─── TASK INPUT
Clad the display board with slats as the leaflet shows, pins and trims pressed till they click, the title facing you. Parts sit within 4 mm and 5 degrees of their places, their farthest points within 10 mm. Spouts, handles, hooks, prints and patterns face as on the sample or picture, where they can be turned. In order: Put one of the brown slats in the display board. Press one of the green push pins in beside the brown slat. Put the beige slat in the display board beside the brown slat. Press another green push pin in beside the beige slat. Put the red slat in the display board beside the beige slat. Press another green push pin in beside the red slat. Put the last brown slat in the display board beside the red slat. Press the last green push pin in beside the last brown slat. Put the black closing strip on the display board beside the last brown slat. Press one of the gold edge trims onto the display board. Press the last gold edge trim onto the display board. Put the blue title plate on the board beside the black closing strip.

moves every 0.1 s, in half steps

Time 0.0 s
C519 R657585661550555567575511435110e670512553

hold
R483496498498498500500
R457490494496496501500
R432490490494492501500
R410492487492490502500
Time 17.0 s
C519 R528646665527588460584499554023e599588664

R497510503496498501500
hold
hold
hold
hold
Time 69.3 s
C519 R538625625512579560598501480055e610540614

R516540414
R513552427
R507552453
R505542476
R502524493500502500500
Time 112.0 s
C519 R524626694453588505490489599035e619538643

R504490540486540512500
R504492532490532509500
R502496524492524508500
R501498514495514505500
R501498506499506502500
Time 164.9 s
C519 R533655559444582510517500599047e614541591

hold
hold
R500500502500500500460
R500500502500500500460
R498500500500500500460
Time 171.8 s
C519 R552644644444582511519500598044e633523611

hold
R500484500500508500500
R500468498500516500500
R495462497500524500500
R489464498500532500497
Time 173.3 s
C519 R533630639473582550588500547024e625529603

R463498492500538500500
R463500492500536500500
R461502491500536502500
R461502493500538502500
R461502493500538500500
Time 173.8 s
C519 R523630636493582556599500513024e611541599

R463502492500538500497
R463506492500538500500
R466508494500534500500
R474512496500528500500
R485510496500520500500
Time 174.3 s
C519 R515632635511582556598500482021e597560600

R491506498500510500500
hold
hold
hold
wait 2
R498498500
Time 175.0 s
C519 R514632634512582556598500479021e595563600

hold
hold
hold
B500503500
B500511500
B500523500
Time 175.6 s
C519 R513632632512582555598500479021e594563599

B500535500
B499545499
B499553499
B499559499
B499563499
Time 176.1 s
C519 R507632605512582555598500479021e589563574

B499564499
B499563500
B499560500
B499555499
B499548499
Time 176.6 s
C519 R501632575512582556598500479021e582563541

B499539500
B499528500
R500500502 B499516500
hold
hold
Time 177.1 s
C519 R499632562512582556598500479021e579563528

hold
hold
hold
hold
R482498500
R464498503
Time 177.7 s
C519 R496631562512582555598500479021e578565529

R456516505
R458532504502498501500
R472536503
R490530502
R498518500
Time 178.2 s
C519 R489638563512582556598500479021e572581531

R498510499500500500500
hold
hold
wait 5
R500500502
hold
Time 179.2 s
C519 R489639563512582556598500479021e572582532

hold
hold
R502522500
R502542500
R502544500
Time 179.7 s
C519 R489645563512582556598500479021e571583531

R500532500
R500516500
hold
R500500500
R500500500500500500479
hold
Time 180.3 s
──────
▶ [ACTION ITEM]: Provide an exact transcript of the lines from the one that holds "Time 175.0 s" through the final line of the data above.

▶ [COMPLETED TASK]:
Time 175.0 s
C519 R514632634512582556598500479021e595563600

hold
hold
hold
B500503500
B500511500
B500523500
Time 175.6 s
C519 R513632632512582555598500479021e594563599

B500535500
B499545499
B499553499
B499559499
B499563499
Time 176.1 s
C519 R507632605512582555598500479021e589563574

B499564499
B499563500
B499560500
B499555499
B499548499
Time 176.6 s
C519 R501632575512582556598500479021e582563541

B499539500
B499528500
R500500502 B499516500
hold
hold
Time 177.1 s
C519 R499632562512582556598500479021e579563528

hold
hold
hold
hold
R482498500
R464498503
Time 177.7 s
C519 R496631562512582555598500479021e578565529

R456516505
R458532504502498501500
R472536503
R490530502
R498518500
Time 178.2 s
C519 R489638563512582556598500479021e572581531

R498510499500500500500
hold
hold
wait 5
R500500502
hold
Time 179.2 s
C519 R489639563512582556598500479021e572582532

hold
hold
R502522500
R502542500
R502544500
Time 179.7 s
C519 R489645563512582556598500479021e571583531

R500532500
R500516500
hold
R500500500
R500500500500500500479
hold
Time 180.3 s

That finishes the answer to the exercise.